We are going to do some image manipulations here, so we need OpenCV. It might not be included into our Python distribution, so to be on the safe side we will pip
-install it. In addition, we would need matplotlib
to show our results.
import sys
!{sys.executable} -m pip install --user --quiet opencv-python matplotlib
import cv2
import matplotlib.pyplot as plt
import glob, os
We would also install mPyPl:
!{sys.executable} -m pip install mPyPl
import mPyPl as mp
from mPyPl.utils.image import show_images
Requirement already satisfied: mPyPl in c:\winapp\miniconda3\lib\site-packages (0.0.3.8) Requirement already satisfied: numpy>=1.11 in c:\winapp\miniconda3\lib\site-packages (from mPyPl) (1.18.5) Requirement already satisfied: opencv-python in c:\winapp\miniconda3\lib\site-packages (from mPyPl) (4.1.0.25) Requirement already satisfied: pipe>=1.5.0 in c:\winapp\miniconda3\lib\site-packages (from mPyPl) (1.5.0) Requirement already satisfied: matplotlib in c:\winapp\miniconda3\lib\site-packages (from mPyPl) (3.1.0) Requirement already satisfied: keras in c:\winapp\miniconda3\lib\site-packages (from mPyPl) (2.2.4) Requirement already satisfied: cycler>=0.10 in c:\winapp\miniconda3\lib\site-packages (from matplotlib->mPyPl) (0.10.0) Requirement already satisfied: python-dateutil>=2.1 in c:\winapp\miniconda3\lib\site-packages (from matplotlib->mPyPl) (2.8.1) Requirement already satisfied: kiwisolver>=1.0.1 in c:\winapp\miniconda3\lib\site-packages (from matplotlib->mPyPl) (1.1.0) Requirement already satisfied: pyparsing!=2.0.4,!=2.1.2,!=2.1.6,>=2.0.1 in c:\winapp\miniconda3\lib\site-packages (from matplotlib->mPyPl) (2.4.7) Requirement already satisfied: keras-preprocessing>=1.0.5 in c:\winapp\miniconda3\lib\site-packages (from keras->mPyPl) (1.1.0) Requirement already satisfied: scipy>=0.14 in c:\winapp\miniconda3\lib\site-packages (from keras->mPyPl) (1.3.0) Requirement already satisfied: six>=1.9.0 in c:\winapp\miniconda3\lib\site-packages (from keras->mPyPl) (1.15.0) Requirement already satisfied: keras-applications>=1.0.6 in c:\winapp\miniconda3\lib\site-packages (from keras->mPyPl) (1.0.8) Requirement already satisfied: h5py in c:\winapp\miniconda3\lib\site-packages (from keras->mPyPl) (2.9.0) Requirement already satisfied: pyyaml in c:\winapp\miniconda3\lib\site-packages (from keras->mPyPl) (5.3.1) Requirement already satisfied: setuptools in c:\winapp\miniconda3\lib\site-packages (from kiwisolver>=1.0.1->matplotlib->mPyPl) (49.1.0.post20200710)
To extract facial landmarks, we will use Microsoft Face API. It provides a simple REST API that can extract a lot of useful information from the face image, including those landmarks:
It is quite easy to call Face API directly via REST, but it is even better to use existing SDK, which is available for Python as part of Azure SDK library.
You can visit Microsoft Docs for more detailed information on Face API and using it from languages other than Python.
!{sys.executable} -m pip install --quiet --user azure-cognitiveservices-vision-face
To use Face API, we need to provide a key and endpoint URL (because it is available in different regions, URL can be different).
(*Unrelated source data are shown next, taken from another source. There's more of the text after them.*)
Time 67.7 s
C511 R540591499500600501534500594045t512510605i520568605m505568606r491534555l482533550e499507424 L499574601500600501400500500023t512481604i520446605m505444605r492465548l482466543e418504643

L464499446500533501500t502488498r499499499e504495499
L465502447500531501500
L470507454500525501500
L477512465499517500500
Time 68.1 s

There are many ways to obtain Face API Key:
Important: If you use trial key, your Face API will have some limitations, in terms of number of images you can process, and frequency of API calls (not more than 20 calls per minute). In order to make things work, we would need to insert some pauses in between calls, when using API on a series of images.
After you get the key and endpoint, please insert them into the cell below. There would typically be two keys given on the portal, you can use any one of them.
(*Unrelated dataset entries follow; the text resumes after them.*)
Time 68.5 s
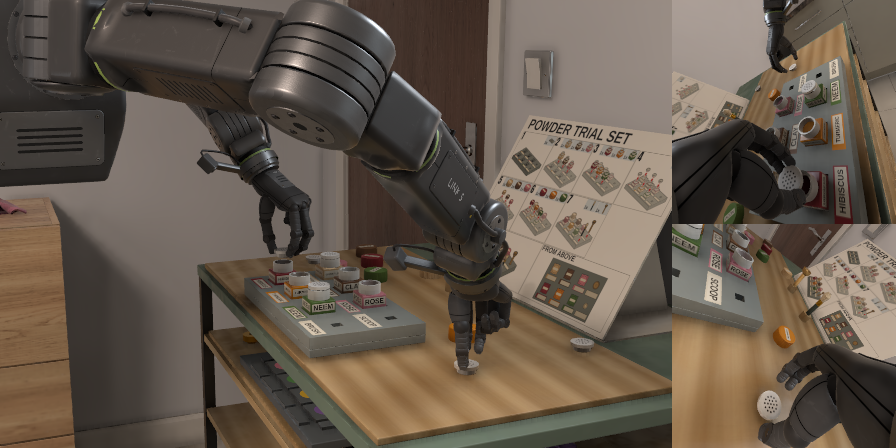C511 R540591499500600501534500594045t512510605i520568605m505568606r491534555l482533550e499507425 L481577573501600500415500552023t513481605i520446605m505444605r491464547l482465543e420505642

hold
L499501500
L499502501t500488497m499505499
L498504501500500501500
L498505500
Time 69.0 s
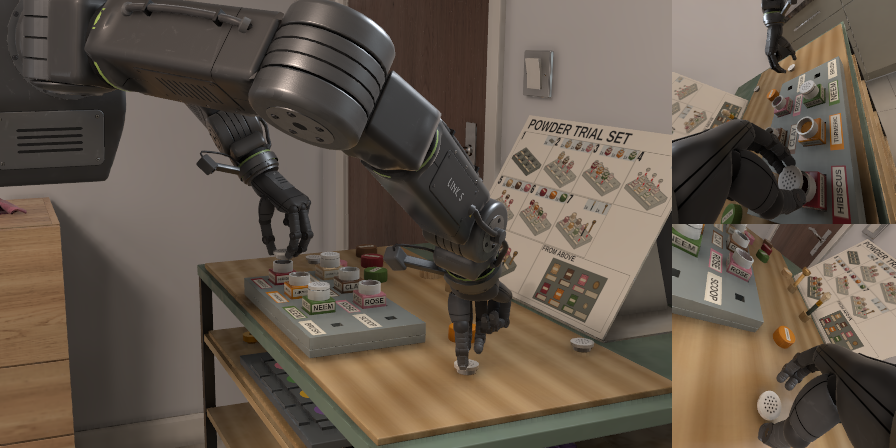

key = '--INSERT YOUR KEY HERE--'
endpoint = 'https://westus2.api.cognitive.microsoft.com'
# You might need different endpoint, check the cognitive services page!
Most of the calls of the Face API are done through the static module cognitive_face
, which we will call cf
for brevity.
import azure.cognitiveservices.vision.face as cf
from msrest.authentication import CognitiveServicesCredentials
cli = cf.FaceClient(endpoint,CognitiveServicesCredentials(key))
The main function for face detection is called face.detect_with_url
or face.detect_with_stream
. It can extract a lot of useful information from the face, depending on the parameters that you specify - in our case we would need facial landmarks:
face_url = 'https://2016.dotnext-piter.ru/assets/images/people/soshnikov.jpg'
res = cli.face.detect_with_url(face_url,return_face_landmarks=True)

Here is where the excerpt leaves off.